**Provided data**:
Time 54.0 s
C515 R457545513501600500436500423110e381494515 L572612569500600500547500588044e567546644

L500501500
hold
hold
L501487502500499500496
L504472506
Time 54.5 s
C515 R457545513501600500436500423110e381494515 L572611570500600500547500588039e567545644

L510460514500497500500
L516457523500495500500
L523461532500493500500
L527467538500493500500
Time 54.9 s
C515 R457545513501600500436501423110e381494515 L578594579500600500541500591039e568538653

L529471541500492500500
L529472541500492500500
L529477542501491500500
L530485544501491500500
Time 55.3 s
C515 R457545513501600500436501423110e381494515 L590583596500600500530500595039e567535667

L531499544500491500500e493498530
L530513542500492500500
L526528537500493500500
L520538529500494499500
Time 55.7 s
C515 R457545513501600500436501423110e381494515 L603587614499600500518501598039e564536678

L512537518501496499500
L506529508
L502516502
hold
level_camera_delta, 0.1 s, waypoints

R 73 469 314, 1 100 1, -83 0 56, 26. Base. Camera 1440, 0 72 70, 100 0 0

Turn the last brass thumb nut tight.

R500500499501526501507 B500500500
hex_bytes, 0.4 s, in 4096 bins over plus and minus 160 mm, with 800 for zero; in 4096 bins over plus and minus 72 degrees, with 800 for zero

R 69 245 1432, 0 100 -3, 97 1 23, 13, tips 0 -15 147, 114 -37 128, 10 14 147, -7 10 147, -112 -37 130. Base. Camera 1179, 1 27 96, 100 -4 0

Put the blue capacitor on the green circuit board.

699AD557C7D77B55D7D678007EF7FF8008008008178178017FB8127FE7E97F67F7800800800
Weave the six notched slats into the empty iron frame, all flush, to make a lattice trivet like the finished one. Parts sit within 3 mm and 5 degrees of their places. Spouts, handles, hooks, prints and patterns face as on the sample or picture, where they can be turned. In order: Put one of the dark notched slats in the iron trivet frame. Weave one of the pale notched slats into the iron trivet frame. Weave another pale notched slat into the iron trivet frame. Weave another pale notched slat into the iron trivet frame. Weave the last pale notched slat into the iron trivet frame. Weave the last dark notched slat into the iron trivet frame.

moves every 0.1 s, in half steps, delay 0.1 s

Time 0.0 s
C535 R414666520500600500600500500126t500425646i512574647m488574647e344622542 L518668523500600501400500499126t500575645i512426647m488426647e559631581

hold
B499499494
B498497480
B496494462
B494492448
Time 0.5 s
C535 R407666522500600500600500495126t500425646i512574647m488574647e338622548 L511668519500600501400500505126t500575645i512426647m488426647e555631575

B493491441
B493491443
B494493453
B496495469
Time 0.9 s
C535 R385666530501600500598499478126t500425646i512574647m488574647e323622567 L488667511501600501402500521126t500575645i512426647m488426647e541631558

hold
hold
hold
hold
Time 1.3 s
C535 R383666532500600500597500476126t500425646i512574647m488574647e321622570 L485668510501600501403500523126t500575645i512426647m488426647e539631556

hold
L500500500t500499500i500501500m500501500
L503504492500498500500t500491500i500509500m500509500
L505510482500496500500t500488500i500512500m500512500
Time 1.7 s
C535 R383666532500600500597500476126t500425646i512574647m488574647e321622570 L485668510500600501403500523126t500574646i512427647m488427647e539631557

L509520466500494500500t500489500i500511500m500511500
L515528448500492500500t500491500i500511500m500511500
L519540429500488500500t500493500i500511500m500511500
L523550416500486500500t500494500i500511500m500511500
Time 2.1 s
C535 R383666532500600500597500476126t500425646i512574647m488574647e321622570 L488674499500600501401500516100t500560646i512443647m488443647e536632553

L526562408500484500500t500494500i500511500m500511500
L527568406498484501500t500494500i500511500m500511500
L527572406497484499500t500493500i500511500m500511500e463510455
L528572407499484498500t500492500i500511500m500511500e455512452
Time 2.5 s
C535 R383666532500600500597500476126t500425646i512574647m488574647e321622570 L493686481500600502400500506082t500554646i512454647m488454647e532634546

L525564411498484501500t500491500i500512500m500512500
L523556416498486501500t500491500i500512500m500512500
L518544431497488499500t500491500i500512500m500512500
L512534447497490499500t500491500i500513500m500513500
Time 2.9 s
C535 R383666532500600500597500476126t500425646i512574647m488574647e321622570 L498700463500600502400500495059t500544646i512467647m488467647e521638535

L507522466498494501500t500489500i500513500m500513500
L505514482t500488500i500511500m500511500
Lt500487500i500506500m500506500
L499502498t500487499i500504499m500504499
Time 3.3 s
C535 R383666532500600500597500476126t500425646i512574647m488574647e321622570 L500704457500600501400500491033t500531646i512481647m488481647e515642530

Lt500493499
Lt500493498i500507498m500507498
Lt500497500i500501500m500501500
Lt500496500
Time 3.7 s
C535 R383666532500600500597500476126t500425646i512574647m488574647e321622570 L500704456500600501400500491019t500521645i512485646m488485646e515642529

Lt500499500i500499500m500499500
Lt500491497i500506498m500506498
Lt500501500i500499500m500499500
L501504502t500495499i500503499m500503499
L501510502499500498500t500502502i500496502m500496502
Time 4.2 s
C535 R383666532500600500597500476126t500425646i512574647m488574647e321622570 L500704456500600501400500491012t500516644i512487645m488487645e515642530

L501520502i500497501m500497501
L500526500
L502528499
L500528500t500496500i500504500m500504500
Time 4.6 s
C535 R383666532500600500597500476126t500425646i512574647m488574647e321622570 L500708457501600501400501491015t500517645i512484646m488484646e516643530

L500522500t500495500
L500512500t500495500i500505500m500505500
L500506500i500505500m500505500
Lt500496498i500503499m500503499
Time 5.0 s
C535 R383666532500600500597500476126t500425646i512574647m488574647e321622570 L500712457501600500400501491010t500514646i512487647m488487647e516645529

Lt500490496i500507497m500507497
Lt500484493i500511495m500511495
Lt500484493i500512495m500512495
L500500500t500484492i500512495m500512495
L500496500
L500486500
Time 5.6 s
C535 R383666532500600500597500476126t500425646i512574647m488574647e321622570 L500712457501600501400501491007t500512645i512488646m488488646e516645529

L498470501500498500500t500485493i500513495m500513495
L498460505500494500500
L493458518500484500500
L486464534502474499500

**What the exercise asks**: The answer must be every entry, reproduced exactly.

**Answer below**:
Time 54.0 s
C515 R457545513501600500436500423110e381494515 L572612569500600500547500588044e567546644

L500501500
hold
hold
L501487502500499500496
L504472506
Time 54.5 s
C515 R457545513501600500436500423110e381494515 L572611570500600500547500588039e567545644

L510460514500497500500
L516457523500495500500
L523461532500493500500
L527467538500493500500
Time 54.9 s
C515 R457545513501600500436501423110e381494515 L578594579500600500541500591039e568538653

L529471541500492500500
L529472541500492500500
L529477542501491500500
L530485544501491500500
Time 55.3 s
C515 R457545513501600500436501423110e381494515 L590583596500600500530500595039e567535667

L531499544500491500500e493498530
L530513542500492500500
L526528537500493500500
L520538529500494499500
Time 55.7 s
C515 R457545513501600500436501423110e381494515 L603587614499600500518501598039e564536678

L512537518501496499500
L506529508
L502516502
hold
level_camera_delta, 0.1 s, waypoints

R 73 469 314, 1 100 1, -83 0 56, 26. Base. Camera 1440, 0 72 70, 100 0 0

Turn the last brass thumb nut tight.

R500500499501526501507 B500500500
hex_bytes, 0.4 s, in 4096 bins over plus and minus 160 mm, with 800 for zero; in 4096 bins over plus and minus 72 degrees, with 800 for zero

R 69 245 1432, 0 100 -3, 97 1 23, 13, tips 0 -15 147, 114 -37 128, 10 14 147, -7 10 147, -112 -37 130. Base. Camera 1179, 1 27 96, 100 -4 0

Put the blue capacitor on the green circuit board.

699AD557C7D77B55D7D678007EF7FF8008008008178178017FB8127FE7E97F67F7800800800
Weave the six notched slats into the empty iron frame, all flush, to make a lattice trivet like the finished one. Parts sit within 3 mm and 5 degrees of their places. Spouts, handles, hooks, prints and patterns face as on the sample or picture, where they can be turned. In order: Put one of the dark notched slats in the iron trivet frame. Weave one of the pale notched slats into the iron trivet frame. Weave another pale notched slat into the iron trivet frame. Weave another pale notched slat into the iron trivet frame. Weave the last pale notched slat into the iron trivet frame. Weave the last dark notched slat into the iron trivet frame.

moves every 0.1 s, in half steps, delay 0.1 s

Time 0.0 s
C535 R414666520500600500600500500126t500425646i512574647m488574647e344622542 L518668523500600501400500499126t500575645i512426647m488426647e559631581

hold
B499499494
B498497480
B496494462
B494492448
Time 0.5 s
C535 R407666522500600500600500495126t500425646i512574647m488574647e338622548 L511668519500600501400500505126t500575645i512426647m488426647e555631575

B493491441
B493491443
B494493453
B496495469
Time 0.9 s
C535 R385666530501600500598499478126t500425646i512574647m488574647e323622567 L488667511501600501402500521126t500575645i512426647m488426647e541631558

hold
hold
hold
hold
Time 1.3 s
C535 R383666532500600500597500476126t500425646i512574647m488574647e321622570 L485668510501600501403500523126t500575645i512426647m488426647e539631556

hold
L500500500t500499500i500501500m500501500
L503504492500498500500t500491500i500509500m500509500
L505510482500496500500t500488500i500512500m500512500
Time 1.7 s
C535 R383666532500600500597500476126t500425646i512574647m488574647e321622570 L485668510500600501403500523126t500574646i512427647m488427647e539631557

L509520466500494500500t500489500i500511500m500511500
L515528448500492500500t500491500i500511500m500511500
L519540429500488500500t500493500i500511500m500511500
L523550416500486500500t500494500i500511500m500511500
Time 2.1 s
C535 R383666532500600500597500476126t500425646i512574647m488574647e321622570 L488674499500600501401500516100t500560646i512443647m488443647e536632553

L526562408500484500500t500494500i500511500m500511500
L527568406498484501500t500494500i500511500m500511500
L527572406497484499500t500493500i500511500m500511500e463510455
L528572407499484498500t500492500i500511500m500511500e455512452
Time 2.5 s
C535 R383666532500600500597500476126t500425646i512574647m488574647e321622570 L493686481500600502400500506082t500554646i512454647m488454647e532634546

L525564411498484501500t500491500i500512500m500512500
L523556416498486501500t500491500i500512500m500512500
L518544431497488499500t500491500i500512500m500512500
L512534447497490499500t500491500i500513500m500513500
Time 2.9 s
C535 R383666532500600500597500476126t500425646i512574647m488574647e321622570 L498700463500600502400500495059t500544646i512467647m488467647e521638535

L507522466498494501500t500489500i500513500m500513500
L505514482t500488500i500511500m500511500
Lt500487500i500506500m500506500
L499502498t500487499i500504499m500504499
Time 3.3 s
C535 R383666532500600500597500476126t500425646i512574647m488574647e321622570 L500704457500600501400500491033t500531646i512481647m488481647e515642530

Lt500493499
Lt500493498i500507498m500507498
Lt500497500i500501500m500501500
Lt500496500
Time 3.7 s
C535 R383666532500600500597500476126t500425646i512574647m488574647e321622570 L500704456500600501400500491019t500521645i512485646m488485646e515642529

Lt500499500i500499500m500499500
Lt500491497i500506498m500506498
Lt500501500i500499500m500499500
L501504502t500495499i500503499m500503499
L501510502499500498500t500502502i500496502m500496502
Time 4.2 s
C535 R383666532500600500597500476126t500425646i512574647m488574647e321622570 L500704456500600501400500491012t500516644i512487645m488487645e515642530

L501520502i500497501m500497501
L500526500
L502528499
L500528500t500496500i500504500m500504500
Time 4.6 s
C535 R383666532500600500597500476126t500425646i512574647m488574647e321622570 L500708457501600501400501491015t500517645i512484646m488484646e516643530

L500522500t500495500
L500512500t500495500i500505500m500505500
L500506500i500505500m500505500
Lt500496498i500503499m500503499
Time 5.0 s
C535 R383666532500600500597500476126t500425646i512574647m488574647e321622570 L500712457501600500400501491010t500514646i512487647m488487647e516645529

Lt500490496i500507497m500507497
Lt500484493i500511495m500511495
Lt500484493i500512495m500512495
L500500500t500484492i500512495m500512495
L500496500
L500486500
Time 5.6 s
C535 R383666532500600500597500476126t500425646i512574647m488574647e321622570 L500712457501600501400501491007t500512645i512488646m488488646e516645529

L498470501500498500500t500485493i500513495m500513495
L498460505500494500500
L493458518500484500500
L486464534502474499500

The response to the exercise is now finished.